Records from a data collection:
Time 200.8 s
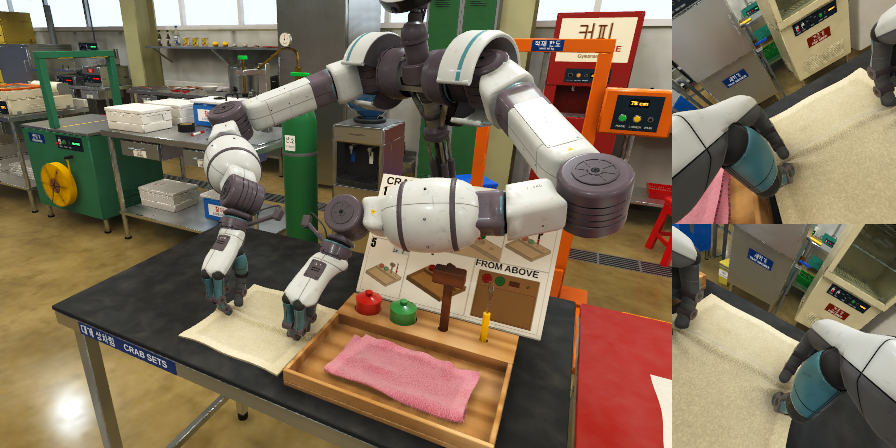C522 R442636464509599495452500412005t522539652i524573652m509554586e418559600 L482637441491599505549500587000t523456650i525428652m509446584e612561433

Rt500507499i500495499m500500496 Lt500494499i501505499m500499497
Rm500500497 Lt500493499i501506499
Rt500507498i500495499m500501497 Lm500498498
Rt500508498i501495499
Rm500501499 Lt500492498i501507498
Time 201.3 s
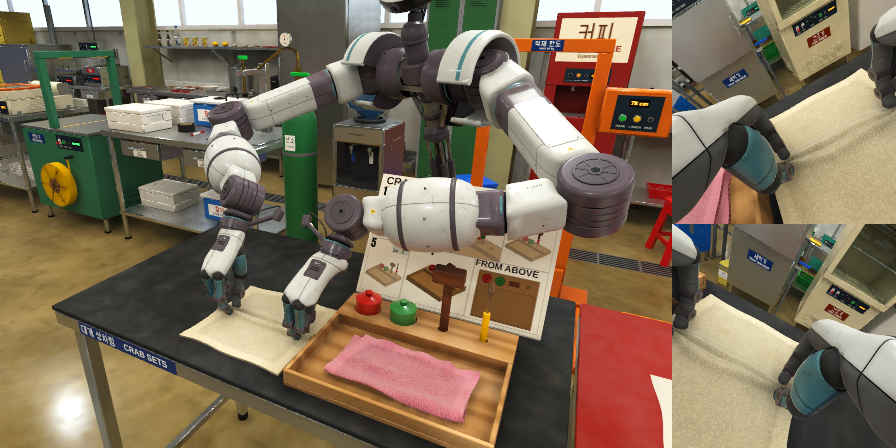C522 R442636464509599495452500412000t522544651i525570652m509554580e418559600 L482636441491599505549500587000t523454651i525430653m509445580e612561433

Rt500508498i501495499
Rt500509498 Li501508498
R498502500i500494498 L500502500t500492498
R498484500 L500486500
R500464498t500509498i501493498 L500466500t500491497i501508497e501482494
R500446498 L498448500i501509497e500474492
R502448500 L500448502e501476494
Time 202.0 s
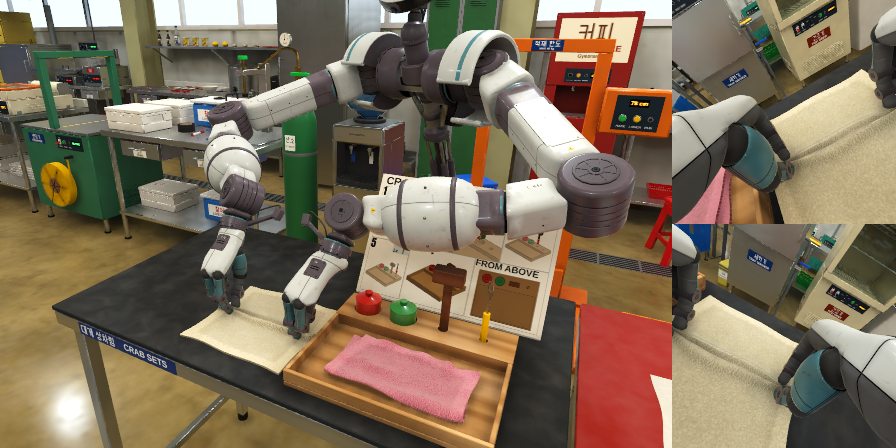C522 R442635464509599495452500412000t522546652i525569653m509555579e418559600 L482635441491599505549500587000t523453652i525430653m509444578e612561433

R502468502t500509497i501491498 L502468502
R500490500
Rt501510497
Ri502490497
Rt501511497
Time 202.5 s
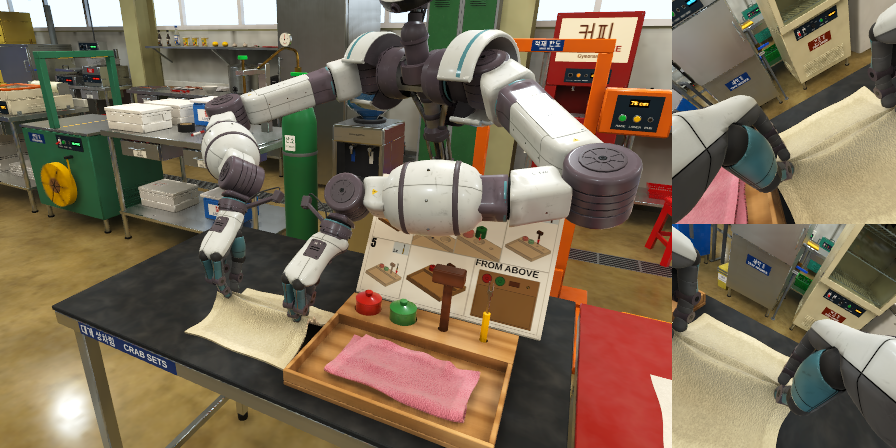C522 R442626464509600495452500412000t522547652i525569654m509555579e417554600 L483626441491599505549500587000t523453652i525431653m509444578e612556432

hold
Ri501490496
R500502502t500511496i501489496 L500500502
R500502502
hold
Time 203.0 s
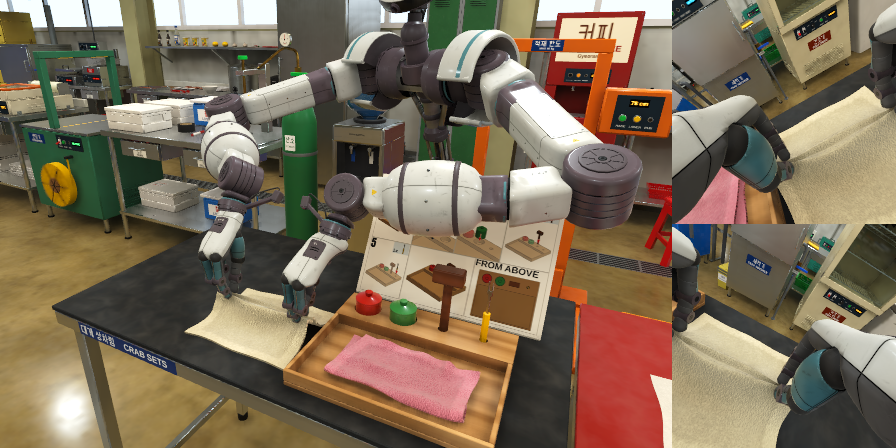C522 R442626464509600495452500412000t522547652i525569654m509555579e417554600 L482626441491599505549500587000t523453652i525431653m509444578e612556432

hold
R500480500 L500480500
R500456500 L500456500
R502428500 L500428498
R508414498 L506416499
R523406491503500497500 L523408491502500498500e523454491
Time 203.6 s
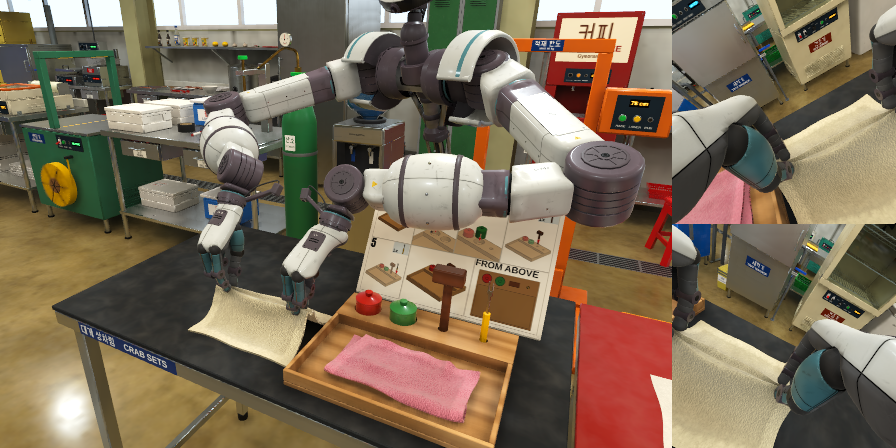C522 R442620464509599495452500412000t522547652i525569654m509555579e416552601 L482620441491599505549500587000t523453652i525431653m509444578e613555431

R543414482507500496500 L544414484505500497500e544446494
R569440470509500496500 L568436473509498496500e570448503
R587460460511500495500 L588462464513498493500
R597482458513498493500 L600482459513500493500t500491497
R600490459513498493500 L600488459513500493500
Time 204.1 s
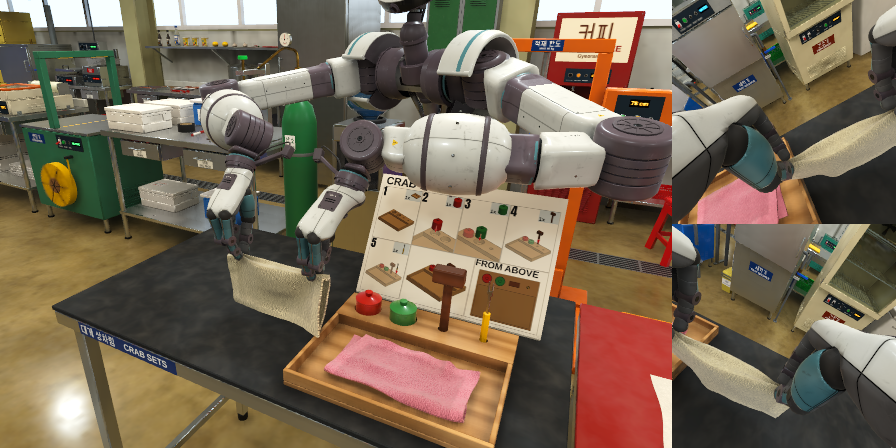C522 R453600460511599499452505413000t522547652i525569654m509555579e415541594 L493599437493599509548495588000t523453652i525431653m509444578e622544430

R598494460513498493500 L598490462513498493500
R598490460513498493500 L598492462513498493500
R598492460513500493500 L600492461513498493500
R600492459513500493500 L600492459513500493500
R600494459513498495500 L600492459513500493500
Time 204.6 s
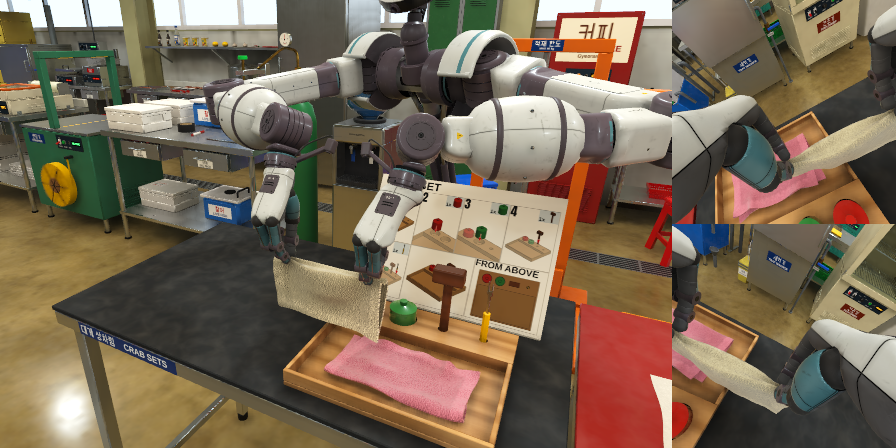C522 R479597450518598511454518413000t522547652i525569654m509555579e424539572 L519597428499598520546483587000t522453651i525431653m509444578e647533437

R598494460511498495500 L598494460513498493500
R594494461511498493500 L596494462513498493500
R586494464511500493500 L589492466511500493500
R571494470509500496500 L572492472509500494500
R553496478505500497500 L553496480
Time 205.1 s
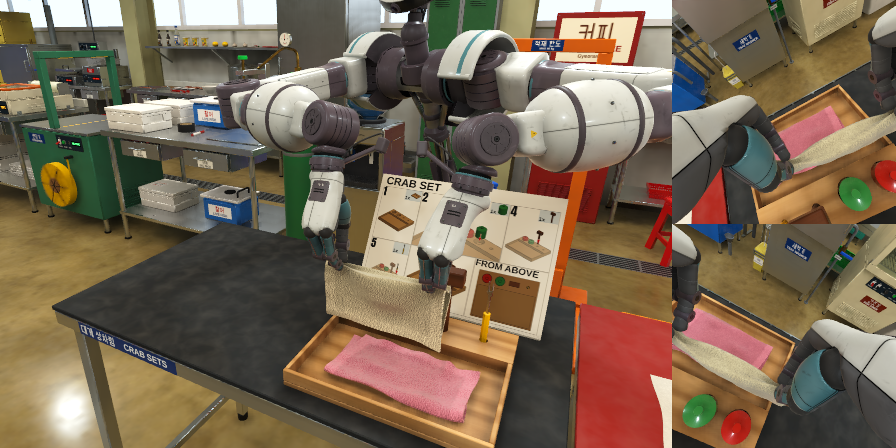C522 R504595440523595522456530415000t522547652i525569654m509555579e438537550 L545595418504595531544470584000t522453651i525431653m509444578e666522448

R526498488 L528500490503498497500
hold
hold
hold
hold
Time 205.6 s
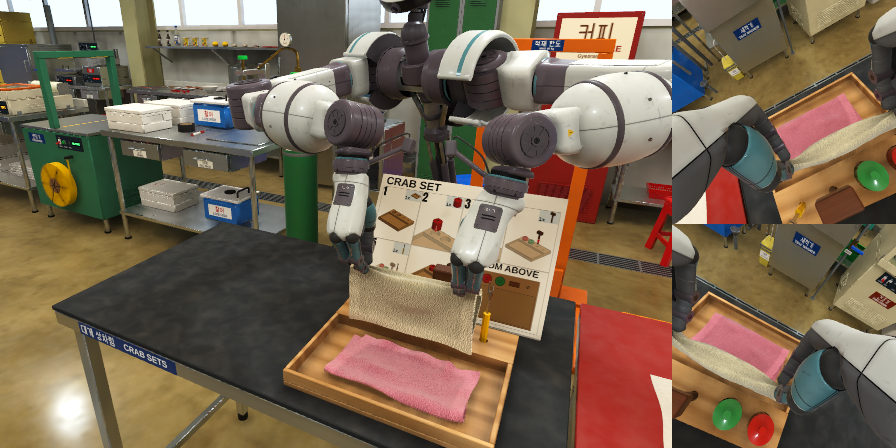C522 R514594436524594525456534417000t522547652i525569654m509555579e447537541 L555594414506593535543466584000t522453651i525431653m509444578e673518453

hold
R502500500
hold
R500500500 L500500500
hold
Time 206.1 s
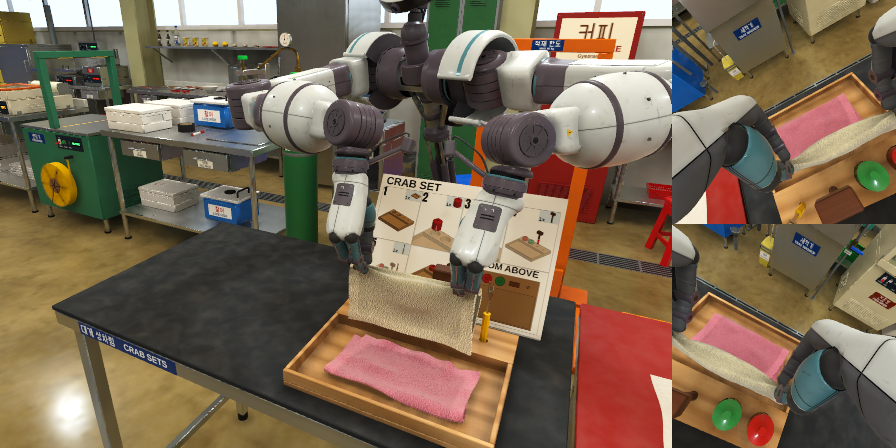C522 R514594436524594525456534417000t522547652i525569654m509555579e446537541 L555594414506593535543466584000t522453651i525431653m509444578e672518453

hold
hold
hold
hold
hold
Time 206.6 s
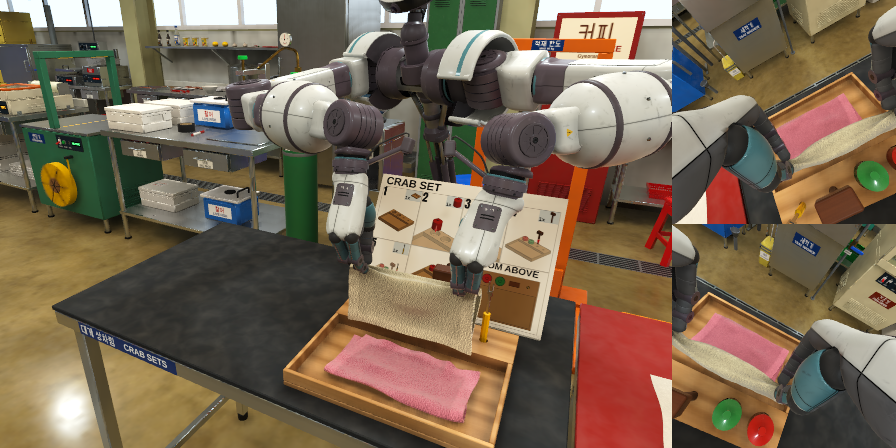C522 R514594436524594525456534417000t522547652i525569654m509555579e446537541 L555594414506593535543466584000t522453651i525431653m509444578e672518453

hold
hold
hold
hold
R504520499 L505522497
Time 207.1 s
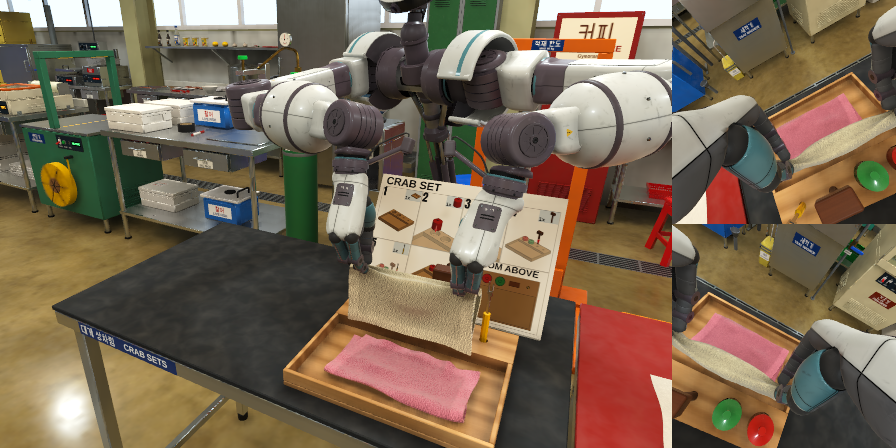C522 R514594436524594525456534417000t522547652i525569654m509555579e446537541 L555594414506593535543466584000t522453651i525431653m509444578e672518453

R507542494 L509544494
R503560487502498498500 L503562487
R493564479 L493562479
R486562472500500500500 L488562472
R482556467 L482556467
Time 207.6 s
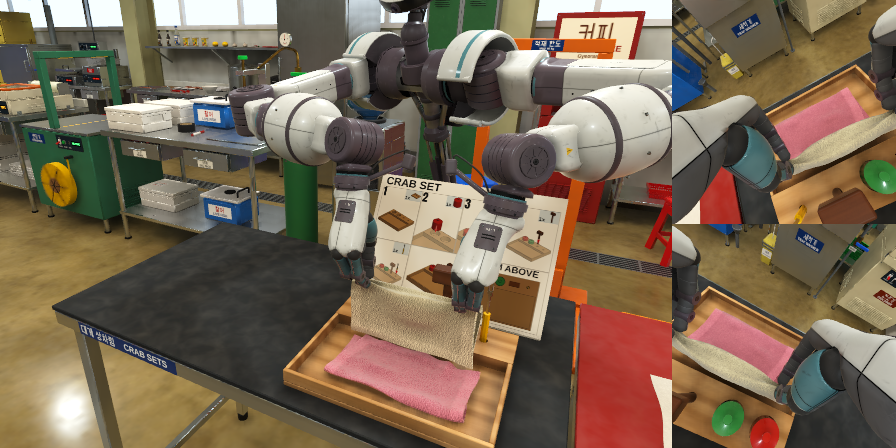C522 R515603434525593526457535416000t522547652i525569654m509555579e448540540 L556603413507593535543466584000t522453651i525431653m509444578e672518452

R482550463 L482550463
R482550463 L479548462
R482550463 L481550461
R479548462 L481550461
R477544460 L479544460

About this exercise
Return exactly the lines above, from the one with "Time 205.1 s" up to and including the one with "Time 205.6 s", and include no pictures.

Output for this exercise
Time 205.1 s
C522 R504595440523595522456530415000t522547652i525569654m509555579e438537550 L545595418504595531544470584000t522453651i525431653m509444578e666522448

R526498488 L528500490503498497500
hold
hold
hold
hold
Time 205.6 s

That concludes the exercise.